Sunday, January 26, 2014

LADY SNOWBLOOD (1973)

Toshiya Fujita's film is obviously a landmark in the mental landscape of Quentin Tarantino. It's not only a gory revenge story, but it also has the quirky chaptering that would become a Tarantino tic. In the context of Japanese cinema and pop culture, it's part of the legacy of Kazuo Koike, the manga writer best known for his Lone Wolf and Cub (aka Shogun Assassin) series. America's nearest counterpart to Koike probably would be Frank Miller, an admirer who contributed covers to the first series of American translations of the Lone Wolf books. Like Miller, Koike brought a new level of "realistic violence and death" (as it used to be described by comic book sellers) to his medium, though Koike did so as a writer only. Ironically, given the new level of gore his stories inspired in movies, Koike's manga were published in black and white. Others factors certainly influenced filmmakers like Fujita, whose unflagging enthusiasm for arterial spray can make Lady Snowblood sometimes look like a Herschel Gordon Lewis samurai film. Fujita didn't invent the effect; Kurosawa had done it (in black and white) in Sanjuro back in 1962. But Fujita's persistent attentiveness to all the ways blood can flow seems exploitative if not pornographic.


Fortunately, there are levels of style and self-awareness that redeem the picture. Koike contributed to the screenplay, and there may be a note of self-congratulation in the sequence when Meiji-era readers rush to buy copies of Lady Snowblood, the muckraking account of the heroine written by the film's Koike surrogate, a Japanese Ned Buntline who turns the protagonist into a folk heroine, as images from the original manga appear on screen. More characteristic of Koike, perhaps, is the doomy tone, the way the heroine is identified as a creature of the "netherworld," accursed from birth with a burden of vengeance. But that portentousness actually fits well with the increasing stylization of the story, the way a curtain comes down to end Chapter Three after the heroine slices a hanged woman in half, or the way Fujita teases the start of Chapter Four by having the author actually drafting the chapter head with ink on paper before something distracts him. Perhaps these are ways of acknowledging the manga-ness of the material, of establishing that the source is at a further remove from reality than the usual sources of samurai movies. The increasing stylization puts the blood in a different light, suggesting that it's more than spectacle for slack-jawed gorehounds. Not that that would compromise the experience for the gorehounds, but Lady Snowblood was and still can be enjoyed on multiple levels depending on the what the viewer is looking for.

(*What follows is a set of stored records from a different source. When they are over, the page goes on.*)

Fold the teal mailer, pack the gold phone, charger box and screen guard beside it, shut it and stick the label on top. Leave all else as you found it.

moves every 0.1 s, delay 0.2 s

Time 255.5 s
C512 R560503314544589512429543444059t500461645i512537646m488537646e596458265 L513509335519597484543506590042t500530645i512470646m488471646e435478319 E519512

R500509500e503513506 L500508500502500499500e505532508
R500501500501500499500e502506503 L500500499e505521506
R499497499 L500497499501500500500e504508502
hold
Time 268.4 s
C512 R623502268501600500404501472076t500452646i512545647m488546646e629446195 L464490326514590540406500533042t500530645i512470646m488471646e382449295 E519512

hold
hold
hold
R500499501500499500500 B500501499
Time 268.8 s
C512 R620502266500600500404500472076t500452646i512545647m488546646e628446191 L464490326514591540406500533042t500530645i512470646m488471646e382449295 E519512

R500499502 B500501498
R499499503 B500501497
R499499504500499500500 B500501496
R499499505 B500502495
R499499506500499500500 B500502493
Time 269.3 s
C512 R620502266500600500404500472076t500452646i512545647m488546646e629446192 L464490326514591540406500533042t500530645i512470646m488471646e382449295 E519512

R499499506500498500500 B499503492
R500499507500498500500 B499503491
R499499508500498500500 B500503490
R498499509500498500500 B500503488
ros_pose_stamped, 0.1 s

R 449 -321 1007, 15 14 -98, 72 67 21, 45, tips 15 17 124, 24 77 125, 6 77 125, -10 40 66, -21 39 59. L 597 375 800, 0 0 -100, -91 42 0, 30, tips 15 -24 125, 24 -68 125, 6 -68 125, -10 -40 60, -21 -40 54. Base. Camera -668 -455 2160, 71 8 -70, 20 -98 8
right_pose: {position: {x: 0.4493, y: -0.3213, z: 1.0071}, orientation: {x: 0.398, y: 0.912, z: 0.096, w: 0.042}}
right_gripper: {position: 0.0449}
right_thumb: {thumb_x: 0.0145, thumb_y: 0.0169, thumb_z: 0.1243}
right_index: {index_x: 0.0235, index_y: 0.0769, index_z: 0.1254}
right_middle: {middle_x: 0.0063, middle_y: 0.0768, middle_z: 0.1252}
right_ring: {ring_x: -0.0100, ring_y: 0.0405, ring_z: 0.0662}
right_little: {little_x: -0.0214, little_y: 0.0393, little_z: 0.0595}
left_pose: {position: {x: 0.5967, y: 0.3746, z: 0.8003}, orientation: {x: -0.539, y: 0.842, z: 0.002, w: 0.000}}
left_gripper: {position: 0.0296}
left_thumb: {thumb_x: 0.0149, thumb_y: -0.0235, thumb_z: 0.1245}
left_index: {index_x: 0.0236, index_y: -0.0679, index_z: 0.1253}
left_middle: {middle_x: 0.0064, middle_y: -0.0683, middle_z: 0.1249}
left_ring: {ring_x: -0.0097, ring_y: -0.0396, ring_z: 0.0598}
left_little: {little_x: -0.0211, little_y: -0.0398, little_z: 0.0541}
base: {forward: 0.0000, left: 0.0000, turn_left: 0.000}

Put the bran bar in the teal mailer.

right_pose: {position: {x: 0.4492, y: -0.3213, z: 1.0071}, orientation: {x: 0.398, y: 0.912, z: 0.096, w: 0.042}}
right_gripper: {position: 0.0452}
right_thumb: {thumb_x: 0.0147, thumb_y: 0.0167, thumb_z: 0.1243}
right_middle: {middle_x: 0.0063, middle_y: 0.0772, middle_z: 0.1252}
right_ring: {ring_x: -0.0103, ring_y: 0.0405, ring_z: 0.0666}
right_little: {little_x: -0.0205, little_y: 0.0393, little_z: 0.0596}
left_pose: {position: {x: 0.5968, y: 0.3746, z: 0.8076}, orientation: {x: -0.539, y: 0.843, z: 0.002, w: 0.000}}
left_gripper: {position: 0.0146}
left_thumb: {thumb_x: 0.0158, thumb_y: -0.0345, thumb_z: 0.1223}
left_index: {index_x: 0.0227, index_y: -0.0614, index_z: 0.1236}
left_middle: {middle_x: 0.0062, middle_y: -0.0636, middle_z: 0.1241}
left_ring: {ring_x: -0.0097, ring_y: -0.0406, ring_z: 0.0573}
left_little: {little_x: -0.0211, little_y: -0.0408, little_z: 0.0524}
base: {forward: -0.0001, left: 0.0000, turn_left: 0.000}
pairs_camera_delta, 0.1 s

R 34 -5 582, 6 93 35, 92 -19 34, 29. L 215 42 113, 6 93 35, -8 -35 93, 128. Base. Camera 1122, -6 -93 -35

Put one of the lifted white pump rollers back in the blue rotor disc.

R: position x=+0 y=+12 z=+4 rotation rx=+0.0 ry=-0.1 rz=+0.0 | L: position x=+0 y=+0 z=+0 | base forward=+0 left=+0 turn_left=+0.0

The mighty Meiko Kaki plays Yuki, "Lady Snowblood," first scene assassinating a yakuza boss on an appropriately snowy night. An origin story follows establishing her beef with four scumbags -- three men and a woman -- who ran a racket promising exemptions from military service in return for payments with which they absconded. These no-goods pounce on the new schoolteacher who's arrived in town, identifying him as a wicked government "man in white" and murdering him and his son. They rape his wife, who ends up a prostitute in prison desperately trying to get pregnant so a child can avenge her family against the remaining three malefactors after killing one herself. Yuki is her prison-born spawn, born as her mother dies, raised by a soon-released fellow con and trained in combat by a rather mean priest.


Believing one of the three dead at sea, Yuki goes after the survivors, one a broken-down gambler with a devoted daughter, the female fourth in parts unknown under a new identity. Yuki agrees to have her story published with the idea that pubilcity will draw the woman out rather than forcing her deeper into hiding, and that proves a good guess. More surprising is how that woman ends up hanged before Yuki can finish her. Turns out that the one thought lost at sea wasn't lost at all -- and he's the writer's father. You'd think he wouldn't show his hand and risk Yuki's wrath, but common sense would only stop this film in its tracks, and we really wouldn't want that to happen.


I assume that most people wouldn't. To be frank, I still don't care for the increased gore in Seventies swordplay movies; no matter how we might rationalize it as stylization, it still comes across as crass compared to the more elegant violence of the previous generation. Still, style is substance in Lady Snowblood, and Fujita and cinematographer Masaki Tamura bring enough genuine style to the picture to keep it worth looking at -- although Meiko Kaji pretty much does that just by showing up. She's arguably the greatest action actress cinema has yet produced, and that itself is probably a triumph of style over substance. Whether she's a sword-wielding avenger or Female Convict Scorpion in modern dress, Kaji has a presence that dominates the screen -- as well as a lovely singing voice for the theme songs all Japanese actors, apparently, were obliged to perform in this period. However we describe Lady Snowblood generically or stylistically, it's first and foremost a Meiko Kaji movie, and as such is certainly worth seeing. Maybe we should think of all those ejaculations of blood as the homage due to her.

1 comment:

dfordoom said...

Meiko Kaji is certainly one of those performers whose mere presence in a movie makes it worth watching. I have a soft spot for Miki Sugimoto but I'd have to admit that Meiko Kaji was the queen of 70s Japanese exploitation movies.